The international community has to do more than just comment on these developments. The lack of reciprocity from the Indian side for initiation of a dialogue process itself, the politics of threatening Pakistan, and using its influence in western capitals to constantly pressurize Pakistan are the contributing factors in making peace elusive in Afghanistan. 

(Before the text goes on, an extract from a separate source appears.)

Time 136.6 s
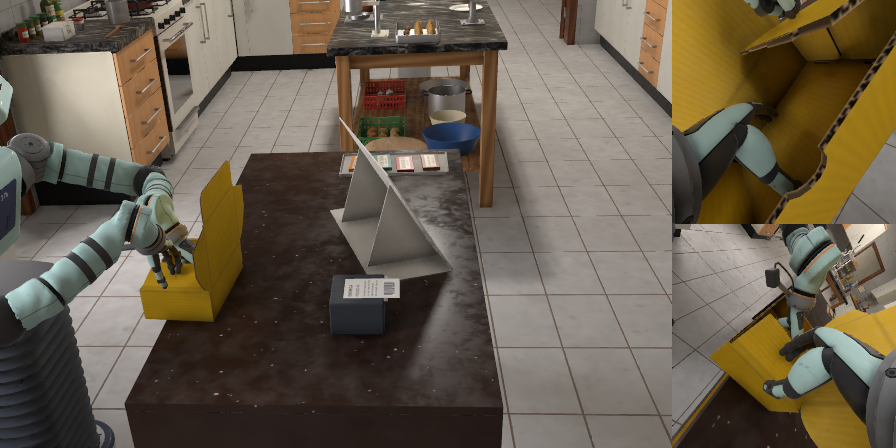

Further on, the post-truth politics of India is acquiring a dangerous dimension, the whole drama of surgical strikes enacted two years ago on September 29, 2016, whose validity was questioned by Indian lawmakers themselves, but was celebrated in the universities and colleges across India, as “Surgical Strike Day” on the instructions of the Indian government. Narendra Modi’s government chooses to celebrate a lie and marks it as a highlight of its muscular policy towards Pakistan, further convincing that India cannot be serious about any peace initiative to begin with. It’s an unfortunate state of affairs and a sad commentary on the prospects of peace, prosperity and progress in South Asia.


The writer is the Associate Dean and an Associate Professor, Social Sciences and Liberal Arts at IBA, Karachi.